The first question that most people ask when starting to invest is “what are stocks?”.
Stocks make up an essential part of any trading or investment strategy. Investing in stocks is a great way to build up wealth for long-term returns.
In the most simple sense, stocks are a way of buying a share of a public company. This gives you a small portion of ownership in that company. However, stocks and investing in them can be more complex than just that.
Follow our quick guide below on understanding stocks and how they work.
What are Stocks?
When a company is publicly traded, you can buy portions of its shares, or stocks. This means that the company is divided up into a certain number of shares, each share carrying a specific price. When you buy a share, you are buying ownership of a portion of that company.
This makes you a shareholder of the company. Being a shareholder in this sense doesn't mean you will be sitting in on board meetings with the CEO, but you will be able to vote as a shareholder.
For example, if a company offers 100,000 shares and you buy 1000 of them, then you own 1% of that company. If the company grows and increases its profits, your shares become more valuable. This allows shareholders to earn from the companies growth without being directly involved in the company.
Check out this short video explaining stocks from the U.S. Securities and Exchange Commission
How to Make Money From Stocks
The reason people buy stocks is not to get involved in the running of the business, but to make money from the business’s growth. This can be achieved in three different ways.
Either you buy the stock at a certain price, and the value of each share you own increases as the company grows. You can then sell your stocks for a profit.
The second way of making money through stocks is by investing in stocks that pay dividends. This is when you get paid out a percentage of the company's revenue as a shareholder. Usually, this is done every quarter. Dividends are not available with all stocks, so you will have to choose these specifically.
The third way is less common and more risk intense. This is done through derivatives. Derivatives get their value from other assets, such as stocks and bonds.
You can trade in stock options. This is when traders have the option to buy or sell the stock at a specific price on a predetermined date. Call options are when you can buy stocks at a set price – allowing you to sell them at a higher price when the value increases. Put options are when you can sell the stock at a fixed price. This allows you to buy at lower declining prices, and sell at the higher set price.
Stock market returns vary depending on the company and the market. Returns are usually between 7% to 10% over the long run. However, there is always risk involved and certain companies won’t perform as well as others. This is why investors buy a diverse portfolio of stocks in different companies.
How Do Stocks Work?
Stocks are traded on the stock market, where prices are constantly changing. Stock prices are based on supply and demand. This means that the stock price will increase in value if there is a high demand made by buyers.

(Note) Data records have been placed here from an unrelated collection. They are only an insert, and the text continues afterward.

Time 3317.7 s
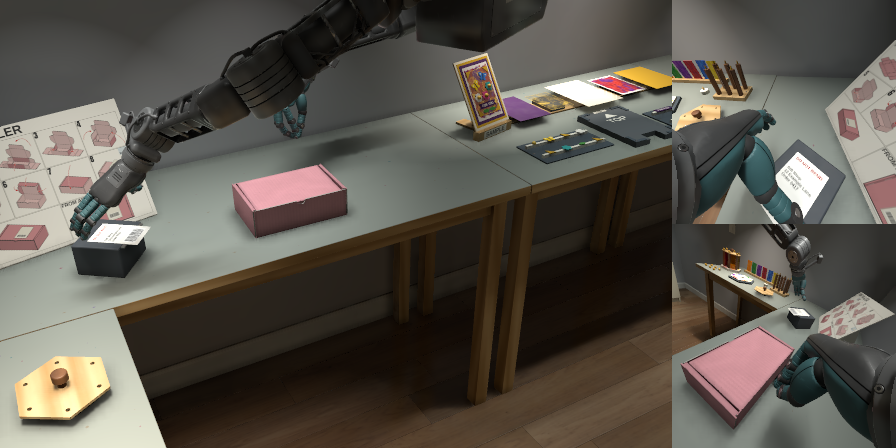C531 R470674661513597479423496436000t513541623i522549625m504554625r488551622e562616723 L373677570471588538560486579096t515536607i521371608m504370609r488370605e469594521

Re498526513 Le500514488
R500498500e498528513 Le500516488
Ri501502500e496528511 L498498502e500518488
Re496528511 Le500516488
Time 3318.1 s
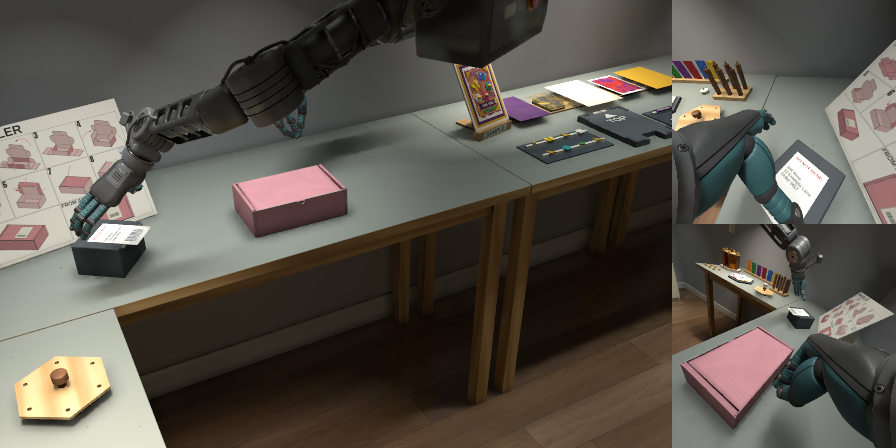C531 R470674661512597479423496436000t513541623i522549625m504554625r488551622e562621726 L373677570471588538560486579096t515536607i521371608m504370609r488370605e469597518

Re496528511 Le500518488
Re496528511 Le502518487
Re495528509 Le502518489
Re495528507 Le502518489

If very few people are buying stocks, then the price will be lower. Stock prices can also rise if traders think that the company will be increasing its earnings. The general aim of stock trading is to buy low and sell high.

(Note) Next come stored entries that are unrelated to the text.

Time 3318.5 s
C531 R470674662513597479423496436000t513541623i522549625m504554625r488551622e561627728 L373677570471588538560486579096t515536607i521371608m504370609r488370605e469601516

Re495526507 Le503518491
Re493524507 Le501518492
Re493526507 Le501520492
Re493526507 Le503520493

Companies introduce stocks to the market for the first time in a process called the Initial Public Offering (IPO). Once stockholders have bought shares in the IPO, they can then trade their stocks on the stock market.
Companies go public and sell stocks to gain more capital for their business. They use these new funds for various strategies to grow or invest in their business.

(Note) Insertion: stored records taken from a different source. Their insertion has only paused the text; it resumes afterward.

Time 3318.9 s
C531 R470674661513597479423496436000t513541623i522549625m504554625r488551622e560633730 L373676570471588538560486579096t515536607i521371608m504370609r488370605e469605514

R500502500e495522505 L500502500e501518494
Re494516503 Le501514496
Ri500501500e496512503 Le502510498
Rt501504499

Stocks are bought and sold through brokers. These brokers represent each investor. If you are interested in joining the stock market, then you will need to open up an account with a stockbroker.
Different Types of Stocks
Stocks come in a variety of different forms. Most traders will invest in common stocks. These are forms of corporate equity that give the shareholder voting rights. Common stock values change depending on the time they are traded. If companies liquidate or go bankrupt, then common stocks are last to receive dividends, after preferred stockholders and bondholders.
Other types of stocks include preferred stocks, which can have more complexities. Stocks are generally categorized into different groups according to their sector. This includes things like basic materials, conglomerates, consumer goods, technology, services, financial, healthcare, and so on.
Some other types of stocks that you will likely come across include:
- Blue-chip stocks/income stocks: These are safer stocks to buy that pay out dividends. They do not offer fast growth, as they rely on stable industries and businesses. Blue-chip stocks are a good choice for long-term growth.
- Value stocks: Value stocks are attached to large, stable companies that are not expected to grow much or change in value. These stocks pay dividends.
- Growth stocks: These are stocks attached to companies that are anticipating rapid growth. Generally, growth stocks don't pay dividends. Investors like to buy exciting growth stocks, and sell them when the value rises.
Stocks give you a form of ownership in a company. This ownership has a value based on the performance of the company, offering investors the opportunity to sell stocks as their price increases to make a profit.
Stock trading is a key feature of any investing strategy. You get various types of stocks and ways of making money from them. The common idea is to buy low, sell high, and earn off the success of the company you hold shares in.